There are barely two days left until the first anniversary of the entry into operation of the Iberian exception, which made it possible to set a limit on the price of gas used for electricity generation. The balance of the application means a saving for Spanish customers of the electricity market of a little more than 5,109 million euros.
The bulk of the savings took place during the six months of application of the measure in 2022. According to the data presented by the Prime Minister, Pedro Sánchez, in the intervention to take stock of the year, the savings of the Iberian exception in 2022 amounted to 4,000 million euros. The other 1,500 million come from the months of January and February of this year, since February 27, 2023 was the last day that was applied.

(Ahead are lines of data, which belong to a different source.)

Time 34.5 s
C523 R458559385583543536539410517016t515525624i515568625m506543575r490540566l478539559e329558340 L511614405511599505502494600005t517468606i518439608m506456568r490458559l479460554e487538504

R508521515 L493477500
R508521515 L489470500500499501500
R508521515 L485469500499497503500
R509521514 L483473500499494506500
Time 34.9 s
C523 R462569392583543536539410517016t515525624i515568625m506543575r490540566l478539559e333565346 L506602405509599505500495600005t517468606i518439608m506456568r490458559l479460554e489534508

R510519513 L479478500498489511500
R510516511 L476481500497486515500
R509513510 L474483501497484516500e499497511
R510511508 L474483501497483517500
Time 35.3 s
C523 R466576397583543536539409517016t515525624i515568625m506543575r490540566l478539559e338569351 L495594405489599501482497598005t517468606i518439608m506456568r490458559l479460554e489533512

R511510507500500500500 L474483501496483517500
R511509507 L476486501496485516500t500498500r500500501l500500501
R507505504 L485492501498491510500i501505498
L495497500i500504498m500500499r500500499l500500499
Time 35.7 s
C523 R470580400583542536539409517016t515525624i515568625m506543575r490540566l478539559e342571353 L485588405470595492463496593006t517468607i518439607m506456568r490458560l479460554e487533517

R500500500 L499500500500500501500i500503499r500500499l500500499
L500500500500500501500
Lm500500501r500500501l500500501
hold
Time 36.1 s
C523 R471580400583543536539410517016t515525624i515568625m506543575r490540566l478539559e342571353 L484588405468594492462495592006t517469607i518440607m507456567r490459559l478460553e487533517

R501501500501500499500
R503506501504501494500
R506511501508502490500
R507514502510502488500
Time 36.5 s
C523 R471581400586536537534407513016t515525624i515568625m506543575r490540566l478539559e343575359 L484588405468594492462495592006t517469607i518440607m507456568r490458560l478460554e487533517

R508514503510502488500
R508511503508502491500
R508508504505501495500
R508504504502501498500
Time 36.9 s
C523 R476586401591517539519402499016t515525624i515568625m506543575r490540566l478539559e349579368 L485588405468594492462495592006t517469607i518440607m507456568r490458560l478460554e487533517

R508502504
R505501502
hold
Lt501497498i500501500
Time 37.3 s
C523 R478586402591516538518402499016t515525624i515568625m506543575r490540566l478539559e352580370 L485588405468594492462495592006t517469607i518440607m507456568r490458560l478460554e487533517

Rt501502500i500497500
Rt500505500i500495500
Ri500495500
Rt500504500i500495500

The most benefited by the reduction were consumers whose bills were indexed to the regulated market, known as PVPC. “In the first six months of application, the savings of those whose bills were indexed to the regulated price of light (PVPC) was between 1,800 and 2,100 million, which means 38% less per household, which would be around 209 euros”, explains Natalia Collado, Esade EcPol economist and one of the authors of the study that the organization carried out on the measure.
His assessment is that “the Iberian exception has met the objective of lowering bills, at least for PVPC customers, which is what we have analysed”, he says.
“This is a very smart measure. The reason for the escalation of prices is fully affected by the contagion of the volatility of international markets. It cut this connection and has shown that without volatility its application was no longer necessary”, explains the general manager of the energy consultancy Tempos Energia, Antonio Aceituno.
Just a year ago, two days before the application of the Iberian exception, not everyone would have signed this result. Teresa Ribera’s proposal attacked one of the sacrosanct concepts on which the European Union is based, the market unit. Spain and Portugal obtained the rare notice that Brussels authorized them to apply a limit, initially of 40 euros per MWh, which has been updated to the current 58.3, for the gas used for the production of electricity The rest of the countries of the European Union paid it at prices that reached up to 300 euros in August.
“The beginning of the measure took place in a very adverse scenario. It coincided with a heat wave that shot up demand and at a time when EU countries had to stock up for the winter,” recalls Antonio Aceituno.
“Although there are no doubts about the effectiveness, the measure has not been without risks. In fact, it is the reason why, despite the fact that it was assessed, Brussels did not generalize it for the rest of the countries”, points out Natalia Collado.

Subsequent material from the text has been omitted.